Sorry, but this is a form of equivocation[1] at best. More honestly, it's a simple contradiction; at the point where you're "map[ping] these URIs, params and all, to static files", you are being forced into running such an application.
Although it's not a rigorous, well-defined term, it's widely understood what a "static" site is. It's the sort of thing you get with e.g. Neocities or GitHub Pages or one of its clones—where you cannot rely on being able to mess with the server configuration (past the point of specifying the hostname your site should respond to, if even that). Any more involved configuration moves it out of this realm and towards the dynamic systems that many people are not running and not interested in running—for various reasons, including pricing, maintenance, and sheer complexity/brittleness. A static site is a place where you dump a directory of files and the host doesn't do much beyond serving that file with the appropriate media type when someone requests it, which is pretty much the only thing that people can trust to work reliably if and when they move all their crud to another host and/or server configuration someday.
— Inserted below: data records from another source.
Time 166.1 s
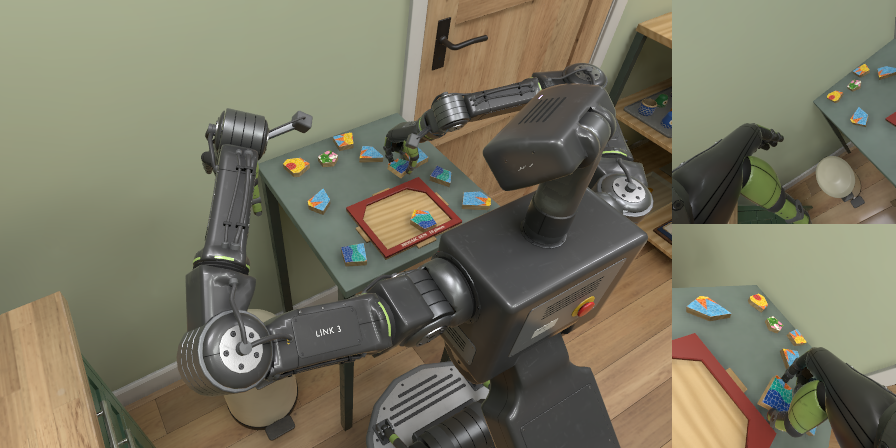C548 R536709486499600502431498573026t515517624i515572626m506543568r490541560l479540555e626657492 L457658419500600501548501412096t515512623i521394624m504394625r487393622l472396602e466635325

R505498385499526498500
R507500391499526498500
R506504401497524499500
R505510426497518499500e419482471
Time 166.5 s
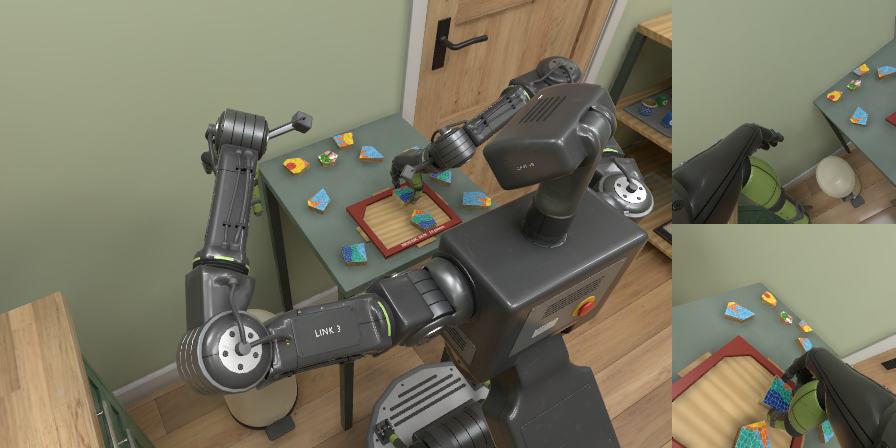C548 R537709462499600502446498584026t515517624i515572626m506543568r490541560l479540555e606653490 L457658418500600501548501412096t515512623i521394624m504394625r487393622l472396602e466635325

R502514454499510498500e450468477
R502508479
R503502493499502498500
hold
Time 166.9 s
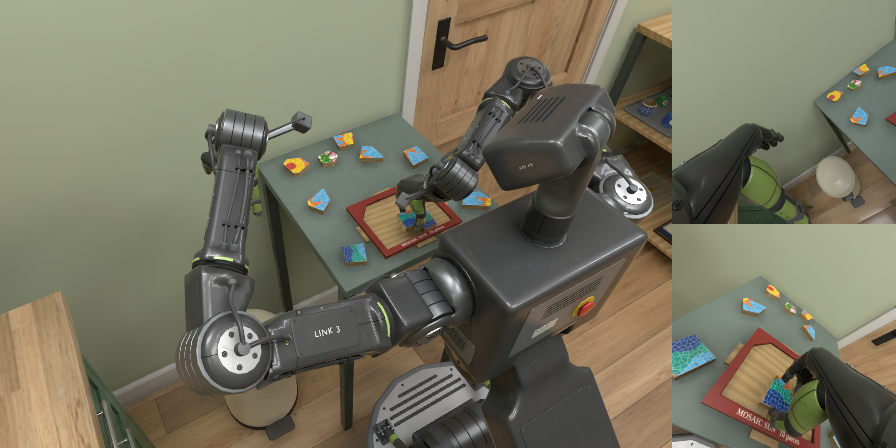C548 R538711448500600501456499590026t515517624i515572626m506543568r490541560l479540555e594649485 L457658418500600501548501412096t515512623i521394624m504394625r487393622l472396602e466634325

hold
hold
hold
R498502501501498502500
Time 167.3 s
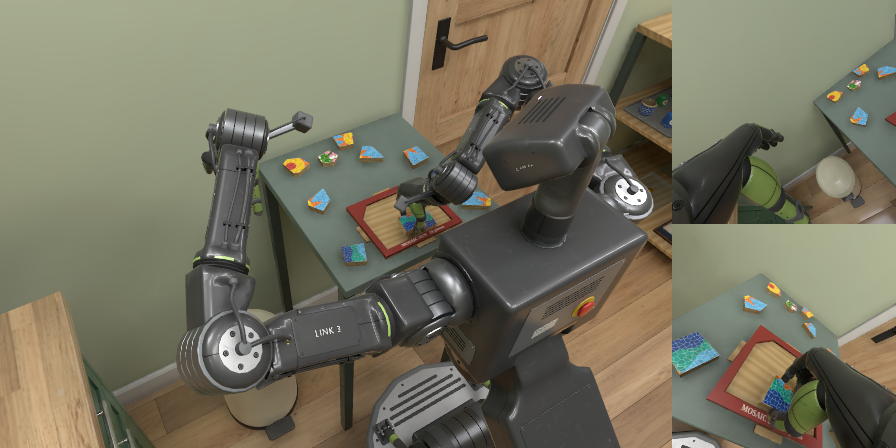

The problem with this is that the webfinger spec allows additional parameters (e.g. "rel"), so if you do this you violate the spec.
(EDIT: Actually given it does a full regex match it might work; though it'll return supersets of the intended results if rel= constraints are preset, and possibly break if the rel= argument is put after the "resource=" in the URL so would need refinement; of course it depends on using a server which allows arbitrary regex based rewrites, which rules out a lot of object storage etc.)
It may happen to work for some clients some of the time, until it suddenly doesn't.
Oh I love this! I've been trying to understand ActivityPub from first principles, looking for a really simple hackable server. (Really what I want is a server that lets me write the ActivityPub equivalent of CGI scripts to easily host diverse content.)
This little static file experiment is a great teaching tool. To folks complaining about conflating ActivityPub with Mastodon, part of his goal here is to do the minimum ActivityPub implementation so that his account looks a certain way on Mastodon. Other ActivityPub instances might be asking for different requests; he's doing the Mastodon minimum.
Conflating mastodon and activitypub might fly in your title or your seo, but this is a technical comunity of technical people and we're all clickbait-averse pedants, so maybe use an honest title here?
It's definitely interesting to read how ActivityPub actually operates, but conflating the two may give the wrong idea.